By Dustin Rowles | Film | February 21, 2024 |
By Dustin Rowles | Film | February 21, 2024 |
The Hollywood Reporter has a piece up this morning on the new direction that Marvel is taking following a year of dismal box-office numbers, the Jonathan Majors verdict, and general superhero fatigue. It’s mostly a puff piece containing information from various “sources” to instill some confidence in the shaky Marvel machine. They’re not shutting it down or even rebooting it. They’re “creatively retooling.”

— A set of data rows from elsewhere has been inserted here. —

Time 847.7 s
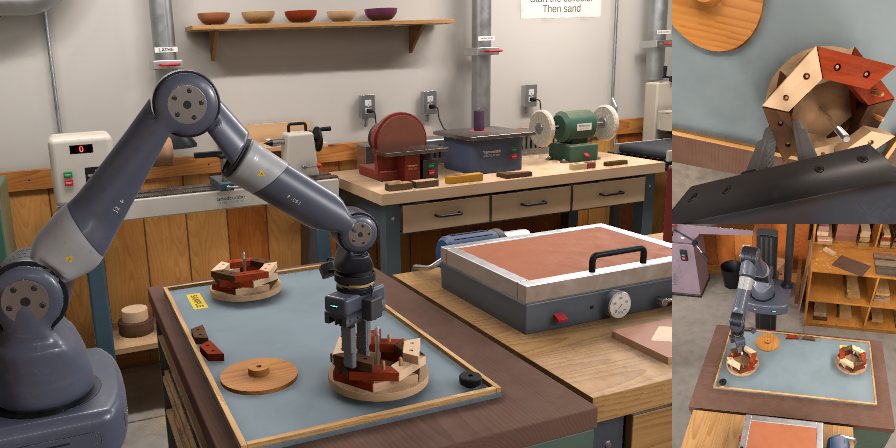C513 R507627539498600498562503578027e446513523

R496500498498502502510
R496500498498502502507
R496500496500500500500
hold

What does that mean? Mostly, it means slowing down the assembly line significantly and letting the showrunners and directors take control back from the executives. The only new Marvel film this year will be Deadpool vs. Wolverine, which has a lot of hype following the Super Bowl ad. On the TV side, there is only Agatha: Darkhold Diaries remaining this year (after Echo received a middling reception last month). They feel good about the Kathryn Hahn Wandavision spin-off. They’re also happy with the reception the Fantastic Four casting has received and are putting another scriptwriter on it because they’re banking on that movie to provide the MCU with what’s been missing since the departure of Chris Evans and Robert Downey, Jr. (good luck replacing them with characters that have repeatedly failed at the box office).
They’re also scrapping all things Kang, which they were already in the process of doing after the poor showing of Ant-Man: Quantamania. Smartly, they have also brought in the showrunner of The Bear, Joanna Calo, to work on Thunderbolts, a movie that “centers on villains and antiheroes going on a mission that was supposed to end with their deaths.” Hell yes! Marvel’s Rogue One! Florence Pugh will star in that.

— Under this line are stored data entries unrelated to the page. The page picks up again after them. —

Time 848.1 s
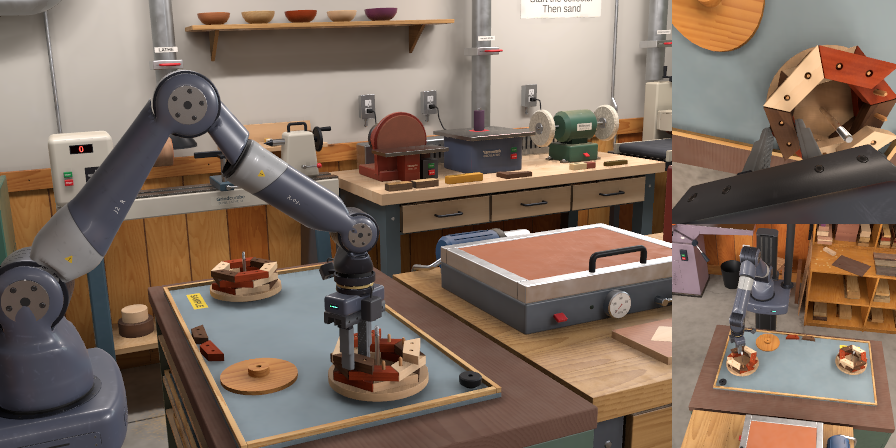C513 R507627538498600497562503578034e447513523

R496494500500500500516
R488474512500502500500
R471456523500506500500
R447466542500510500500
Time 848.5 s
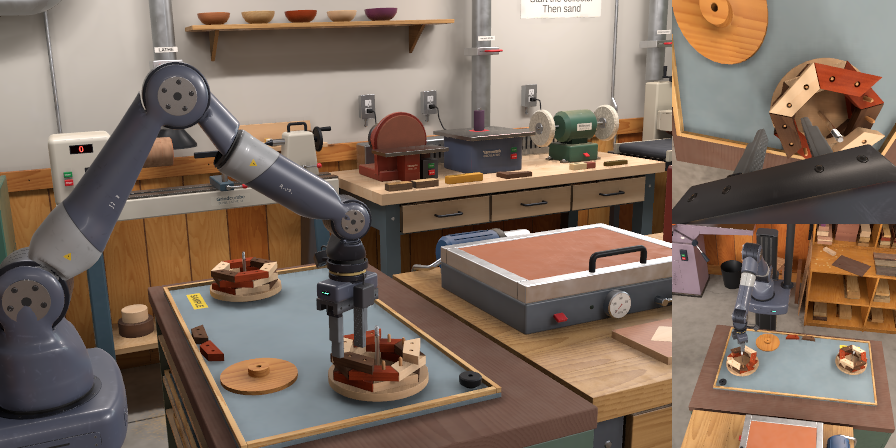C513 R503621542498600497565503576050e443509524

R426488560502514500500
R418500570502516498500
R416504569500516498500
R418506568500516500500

Meanwhile, following a 2024 with only one new MCU entry, they’re taking it slow in 2025, as well. Captain America: New World Order and Fantastic Four are on the schedule along with Thunderbolts, but they’re likely to punt Blade (co-written by Nicky Pizza) into 2026 to avoid too many releases in one year. “Event films” are not “events” if they’re released every other month.
That’s the big takeaway from the piece: The MCU is going to talk less, smile more while they slow-roll new movies to give them more time to work on scripts and, presumably, give the overworked special effects folks additional time to do their jobs. Disney/Marvel won’t lose money on movies they don’t release. See how profitable shutting up can be?